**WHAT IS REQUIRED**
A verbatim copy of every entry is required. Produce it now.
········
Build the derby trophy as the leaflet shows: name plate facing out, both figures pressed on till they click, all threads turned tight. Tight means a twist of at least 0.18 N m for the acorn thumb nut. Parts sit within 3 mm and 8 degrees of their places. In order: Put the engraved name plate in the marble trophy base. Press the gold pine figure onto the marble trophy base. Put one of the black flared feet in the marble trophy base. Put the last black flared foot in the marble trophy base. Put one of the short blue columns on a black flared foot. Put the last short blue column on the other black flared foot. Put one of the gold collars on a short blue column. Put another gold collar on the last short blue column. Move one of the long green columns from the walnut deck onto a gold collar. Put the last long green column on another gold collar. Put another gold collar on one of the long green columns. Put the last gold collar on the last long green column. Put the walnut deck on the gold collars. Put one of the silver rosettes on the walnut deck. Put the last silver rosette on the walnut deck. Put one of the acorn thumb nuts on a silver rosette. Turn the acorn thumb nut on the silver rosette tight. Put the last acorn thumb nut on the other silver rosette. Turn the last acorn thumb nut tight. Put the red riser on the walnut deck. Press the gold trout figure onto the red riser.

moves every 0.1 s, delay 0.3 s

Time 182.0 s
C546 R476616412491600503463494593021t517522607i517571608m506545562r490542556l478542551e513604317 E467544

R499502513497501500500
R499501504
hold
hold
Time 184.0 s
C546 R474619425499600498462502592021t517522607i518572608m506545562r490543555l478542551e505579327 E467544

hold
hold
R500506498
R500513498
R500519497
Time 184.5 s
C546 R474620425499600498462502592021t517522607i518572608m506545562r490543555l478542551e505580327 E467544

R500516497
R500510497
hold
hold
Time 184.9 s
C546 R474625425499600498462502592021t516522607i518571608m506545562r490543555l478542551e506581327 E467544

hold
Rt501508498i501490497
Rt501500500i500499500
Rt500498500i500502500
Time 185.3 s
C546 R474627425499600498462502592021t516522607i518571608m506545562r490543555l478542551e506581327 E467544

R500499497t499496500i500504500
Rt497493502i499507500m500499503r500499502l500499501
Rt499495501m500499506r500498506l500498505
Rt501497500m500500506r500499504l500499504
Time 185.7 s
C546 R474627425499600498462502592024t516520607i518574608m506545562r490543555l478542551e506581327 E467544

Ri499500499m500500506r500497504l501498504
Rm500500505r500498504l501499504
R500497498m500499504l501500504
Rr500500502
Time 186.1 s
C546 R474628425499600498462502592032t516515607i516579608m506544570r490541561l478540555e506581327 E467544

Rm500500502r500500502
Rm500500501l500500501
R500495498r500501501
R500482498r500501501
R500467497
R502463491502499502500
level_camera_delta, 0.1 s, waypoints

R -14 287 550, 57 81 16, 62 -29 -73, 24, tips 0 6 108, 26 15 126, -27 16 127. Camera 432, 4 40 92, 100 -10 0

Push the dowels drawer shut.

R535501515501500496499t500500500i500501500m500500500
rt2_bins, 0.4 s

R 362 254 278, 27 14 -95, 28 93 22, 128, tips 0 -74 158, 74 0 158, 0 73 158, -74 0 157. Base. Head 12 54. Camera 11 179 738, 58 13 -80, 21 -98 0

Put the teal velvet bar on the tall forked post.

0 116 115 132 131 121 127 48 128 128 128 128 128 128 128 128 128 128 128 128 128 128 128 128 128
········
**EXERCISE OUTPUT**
Build the derby trophy as the leaflet shows: name plate facing out, both figures pressed on till they click, all threads turned tight. Tight means a twist of at least 0.18 N m for the acorn thumb nut. Parts sit within 3 mm and 8 degrees of their places. In order: Put the engraved name plate in the marble trophy base. Press the gold pine figure onto the marble trophy base. Put one of the black flared feet in the marble trophy base. Put the last black flared foot in the marble trophy base. Put one of the short blue columns on a black flared foot. Put the last short blue column on the other black flared foot. Put one of the gold collars on a short blue column. Put another gold collar on the last short blue column. Move one of the long green columns from the walnut deck onto a gold collar. Put the last long green column on another gold collar. Put another gold collar on one of the long green columns. Put the last gold collar on the last long green column. Put the walnut deck on the gold collars. Put one of the silver rosettes on the walnut deck. Put the last silver rosette on the walnut deck. Put one of the acorn thumb nuts on a silver rosette. Turn the acorn thumb nut on the silver rosette tight. Put the last acorn thumb nut on the other silver rosette. Turn the last acorn thumb nut tight. Put the red riser on the walnut deck. Press the gold trout figure onto the red riser.

moves every 0.1 s, delay 0.3 s

Time 182.0 s
C546 R476616412491600503463494593021t517522607i517571608m506545562r490542556l478542551e513604317 E467544

R499502513497501500500
R499501504
hold
hold
Time 184.0 s
C546 R474619425499600498462502592021t517522607i518572608m506545562r490543555l478542551e505579327 E467544

hold
hold
R500506498
R500513498
R500519497
Time 184.5 s
C546 R474620425499600498462502592021t517522607i518572608m506545562r490543555l478542551e505580327 E467544

R500516497
R500510497
hold
hold
Time 184.9 s
C546 R474625425499600498462502592021t516522607i518571608m506545562r490543555l478542551e506581327 E467544

hold
Rt501508498i501490497
Rt501500500i500499500
Rt500498500i500502500
Time 185.3 s
C546 R474627425499600498462502592021t516522607i518571608m506545562r490543555l478542551e506581327 E467544

R500499497t499496500i500504500
Rt497493502i499507500m500499503r500499502l500499501
Rt499495501m500499506r500498506l500498505
Rt501497500m500500506r500499504l500499504
Time 185.7 s
C546 R474627425499600498462502592024t516520607i518574608m506545562r490543555l478542551e506581327 E467544

Ri499500499m500500506r500497504l501498504
Rm500500505r500498504l501499504
R500497498m500499504l501500504
Rr500500502
Time 186.1 s
C546 R474628425499600498462502592032t516515607i516579608m506544570r490541561l478540555e506581327 E467544

Rm500500502r500500502
Rm500500501l500500501
R500495498r500501501
R500482498r500501501
R500467497
R502463491502499502500
level_camera_delta, 0.1 s, waypoints

R -14 287 550, 57 81 16, 62 -29 -73, 24, tips 0 6 108, 26 15 126, -27 16 127. Camera 432, 4 40 92, 100 -10 0

Push the dowels drawer shut.

R535501515501500496499t500500500i500501500m500500500
rt2_bins, 0.4 s

R 362 254 278, 27 14 -95, 28 93 22, 128, tips 0 -74 158, 74 0 158, 0 73 158, -74 0 157. Base. Head 12 54. Camera 11 179 738, 58 13 -80, 21 -98 0

Put the teal velvet bar on the tall forked post.

0 116 115 132 131 121 127 48 128 128 128 128 128 128 128 128 128 128 128 128 128 128 128 128 128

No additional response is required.